Convert Date of Birth into Age in Spark Dataframe

2019-02-20 05:40发布

问题:

This seems simple but I couldn't find the answer. I'm trying to convert a column of date-of-birth in the below date format to the date format in Spark Dataframe API and then calculate the corresponding ages. I probably need the system dates as well. I have found some java libraries that may be useful but I am still having some difficulties in using it with dataframe api.

23-AUG-67
28-FEB-66
09-APR-59

9/10/2015 Edit: I just found Spark 1.5.0 adds "Date Time Functions" which will be helpful in the future when 1.5.0 is released here. Unfortunately, It doesn't work with the current spark version in AWS EMR.

9/10/2015 Evening Edit: I was able to convert the date of birth into age using the below code.
Note the getYear() function is deprecated but as I can tell they work fine.

import java.sql.Date
import java.text.SimpleDateFormat
import org.apache.spark.sql.SQLContext

val sqlsc= new SQLContext(sc)

val epoch = System.currentTimeMillis
val curDate = new Date(epoch)
val dtFormat = new SimpleDateFormat("dd-MMM-yy")

val dobToAge = udf( (dob: String) => {
  val javaUtilDate = dtFormat.parse(dob)
  val sqlDate = new Date(javaUtilDate.getTime())
  curDate.getYear - sqlDate.getYear
})

inputdata.withColumn("AGE", dobToAge('dob))

回答1:

Instead of using the deprecated getXXX methods of java.util.Date, you should rather use java.util.Calendar.

Also your solution doesn't work in all cases. If someone is born on December 31st 1976. His age will be computed as 2015-1976 = 39 even though on January, 1st 2015 he won't be 39 for almost a full year.

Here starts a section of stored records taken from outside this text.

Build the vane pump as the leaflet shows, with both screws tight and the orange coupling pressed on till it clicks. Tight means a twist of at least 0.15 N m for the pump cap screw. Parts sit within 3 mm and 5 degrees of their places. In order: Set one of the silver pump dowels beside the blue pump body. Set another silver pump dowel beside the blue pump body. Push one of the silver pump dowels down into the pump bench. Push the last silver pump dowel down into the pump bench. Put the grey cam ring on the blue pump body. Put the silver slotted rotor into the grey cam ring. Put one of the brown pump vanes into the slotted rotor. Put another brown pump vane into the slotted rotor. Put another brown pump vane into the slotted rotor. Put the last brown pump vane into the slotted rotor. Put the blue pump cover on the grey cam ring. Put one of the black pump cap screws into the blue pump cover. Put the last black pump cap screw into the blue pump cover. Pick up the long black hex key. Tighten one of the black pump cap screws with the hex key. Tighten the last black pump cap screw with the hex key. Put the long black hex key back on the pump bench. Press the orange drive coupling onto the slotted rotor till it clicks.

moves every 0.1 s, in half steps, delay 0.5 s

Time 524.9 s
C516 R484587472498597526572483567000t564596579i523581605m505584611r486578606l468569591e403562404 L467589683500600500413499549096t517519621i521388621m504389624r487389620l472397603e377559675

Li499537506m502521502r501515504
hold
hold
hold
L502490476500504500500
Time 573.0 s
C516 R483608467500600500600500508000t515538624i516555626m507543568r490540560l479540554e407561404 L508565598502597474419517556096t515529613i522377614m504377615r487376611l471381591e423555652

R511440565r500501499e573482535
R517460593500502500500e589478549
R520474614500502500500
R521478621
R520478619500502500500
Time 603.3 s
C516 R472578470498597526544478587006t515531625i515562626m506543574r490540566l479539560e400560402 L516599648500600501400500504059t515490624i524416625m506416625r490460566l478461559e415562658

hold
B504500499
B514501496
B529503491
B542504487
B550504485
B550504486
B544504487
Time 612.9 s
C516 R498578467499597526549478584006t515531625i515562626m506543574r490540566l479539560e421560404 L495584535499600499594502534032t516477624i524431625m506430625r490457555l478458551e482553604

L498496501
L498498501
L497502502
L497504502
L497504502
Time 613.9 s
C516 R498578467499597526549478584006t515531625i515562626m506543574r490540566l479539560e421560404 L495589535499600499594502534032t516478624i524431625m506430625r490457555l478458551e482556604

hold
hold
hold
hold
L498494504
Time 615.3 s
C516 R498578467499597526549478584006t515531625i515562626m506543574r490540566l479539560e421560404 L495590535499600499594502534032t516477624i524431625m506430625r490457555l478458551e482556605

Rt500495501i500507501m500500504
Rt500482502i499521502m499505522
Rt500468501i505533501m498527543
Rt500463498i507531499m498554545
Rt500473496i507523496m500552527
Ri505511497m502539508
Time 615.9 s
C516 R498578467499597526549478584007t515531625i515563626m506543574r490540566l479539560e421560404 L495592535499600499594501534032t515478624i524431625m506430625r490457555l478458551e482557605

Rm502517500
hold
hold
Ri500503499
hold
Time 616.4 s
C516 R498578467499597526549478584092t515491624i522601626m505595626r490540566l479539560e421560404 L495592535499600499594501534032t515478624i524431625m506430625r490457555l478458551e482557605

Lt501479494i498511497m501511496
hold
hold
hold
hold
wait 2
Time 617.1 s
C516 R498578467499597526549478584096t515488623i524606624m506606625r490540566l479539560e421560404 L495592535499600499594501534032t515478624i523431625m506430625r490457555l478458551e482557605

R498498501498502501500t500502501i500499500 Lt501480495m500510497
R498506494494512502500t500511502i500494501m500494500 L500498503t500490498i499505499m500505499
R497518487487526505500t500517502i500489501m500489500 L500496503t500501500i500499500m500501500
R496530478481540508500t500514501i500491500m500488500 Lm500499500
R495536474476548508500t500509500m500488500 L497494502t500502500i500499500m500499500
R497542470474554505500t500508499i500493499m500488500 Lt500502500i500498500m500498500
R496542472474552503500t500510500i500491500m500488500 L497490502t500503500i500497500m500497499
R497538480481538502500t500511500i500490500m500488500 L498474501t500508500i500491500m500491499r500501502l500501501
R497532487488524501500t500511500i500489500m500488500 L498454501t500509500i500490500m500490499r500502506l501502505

You should rather use a computation as shown in: http://howtodoinjava.com/2014/05/26/java-code-to-calculate-age-from-date-of-birth/ (converting the Java code to Scala shouldn't be much of a problem).



回答2:

I was able to convert the date of birth column to age using udf with sql date format. Please see the edit for details.



回答3:

select datediff(current_date(),
         TO_DATE(CAST(UNIX_TIMESTAMP(dateOfBirth,'yyyy-MM-dd') AS TIMESTAMP)))/365 as age
  from <TABLE_NAME>


回答4:

LocalDate birthdate = new LocalDate (1970, 1, 20);
LocalDate now = new LocalDate();
Years age = Years.yearsBetween(birthdate, now);